Stories about the Motherland for schoolchildren
Stories about love for the Motherland, even in a foreign land there is longing and very strong sadness for the Motherland.
Evgeny Permyak. The Tale of the Great Bell
The sailor who arrived in England by ship and fell ill in the city of London has long been dead, but the fairy tale about him lives on.
The Russian sailor remained in the city of London. He was admitted to a good hospital. Provisions and money were left:
- Get well, friend, and wait for your ship!
The ship's buddies said so and headed back to their native Russian land.
The sailor was ill for a short time. He was treated with good medicine. They didn’t spare any medicine, powders or drops. Well, yes, life took its toll. The guy is of Arkhangelsk blood - the son of native Pomeranian parents. Can you really break someone like that with illness?
The sailor was discharged from the hospital. I cleaned the jacket and polished the buttons. Well, the rest of the clothing received a hot iron. I went to the harbor to look for fellow countrymen.
“Your fellow countrymen are not here,” they tell him in the harbor. — Iceland has been driving away fogs for three weeks. Why would there be Russian sails in London?
“It’s no problem,” says the sailor. - I'm big-eyed. And I will find fellow countrymen on your ships.
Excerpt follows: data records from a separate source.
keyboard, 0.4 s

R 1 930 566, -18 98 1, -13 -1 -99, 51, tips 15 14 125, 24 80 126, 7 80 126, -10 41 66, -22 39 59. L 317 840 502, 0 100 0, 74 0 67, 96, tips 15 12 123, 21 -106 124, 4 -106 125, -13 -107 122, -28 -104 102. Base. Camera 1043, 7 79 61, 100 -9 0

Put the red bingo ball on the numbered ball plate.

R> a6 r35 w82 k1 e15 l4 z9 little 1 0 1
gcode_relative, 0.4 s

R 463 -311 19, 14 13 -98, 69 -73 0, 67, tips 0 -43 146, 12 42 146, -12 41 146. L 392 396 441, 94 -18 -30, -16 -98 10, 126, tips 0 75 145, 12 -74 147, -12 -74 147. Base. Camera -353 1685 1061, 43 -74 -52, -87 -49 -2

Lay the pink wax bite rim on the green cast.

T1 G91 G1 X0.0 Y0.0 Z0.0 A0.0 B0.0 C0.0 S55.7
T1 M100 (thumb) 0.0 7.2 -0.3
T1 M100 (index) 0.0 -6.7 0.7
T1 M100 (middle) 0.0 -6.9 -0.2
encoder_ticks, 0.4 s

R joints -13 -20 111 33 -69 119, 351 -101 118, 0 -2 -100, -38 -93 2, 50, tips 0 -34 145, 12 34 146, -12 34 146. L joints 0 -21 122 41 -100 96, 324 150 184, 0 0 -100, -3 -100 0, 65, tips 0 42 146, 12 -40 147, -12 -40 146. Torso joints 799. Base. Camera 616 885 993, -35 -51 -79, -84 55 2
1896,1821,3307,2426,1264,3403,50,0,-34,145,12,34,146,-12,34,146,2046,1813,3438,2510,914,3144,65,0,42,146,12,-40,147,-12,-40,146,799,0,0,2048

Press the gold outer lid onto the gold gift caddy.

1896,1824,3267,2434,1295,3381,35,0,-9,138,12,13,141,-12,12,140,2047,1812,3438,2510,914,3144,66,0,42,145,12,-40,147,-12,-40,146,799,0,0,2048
He said so and stepped onto the English ship. He wiped his feet on the mat and saluted the flag. Introduced himself.
The British love it. Because the maritime order is the same everywhere.
- Look what you are like! A sailor in full uniform. It’s just a pity that you won’t find any fellow countrymen on our royal ship.
And the sailor smiles at this, says nothing, and heads towards the mainmast.
“Why,” the sailors think, “does he need our mainmast? »
And the Russian sailor came up to her, stroked her with his hand and said:
- Hello, fellow countrywoman, Arkhangelsk pine!
The mast woke up and came to life.
It was as if I had woken up from a long sleep. She rustled with the Russian mast pine forest and shed an amber resin tear:
- Hello, fellow countryman! Tell me how things are going at home.
The English sailors looked at each other:
- Look how big-eyed you are! I found a fellow countrywoman on our ship.
Meanwhile, the sailor is having intimate conversations with the mainmast. What's going on at home, he tells, hugs the mast:
- Oh, my dear, you are good! You mast miracle tree. The forest winds did not blow your spirit away. The storm did not bend your pride.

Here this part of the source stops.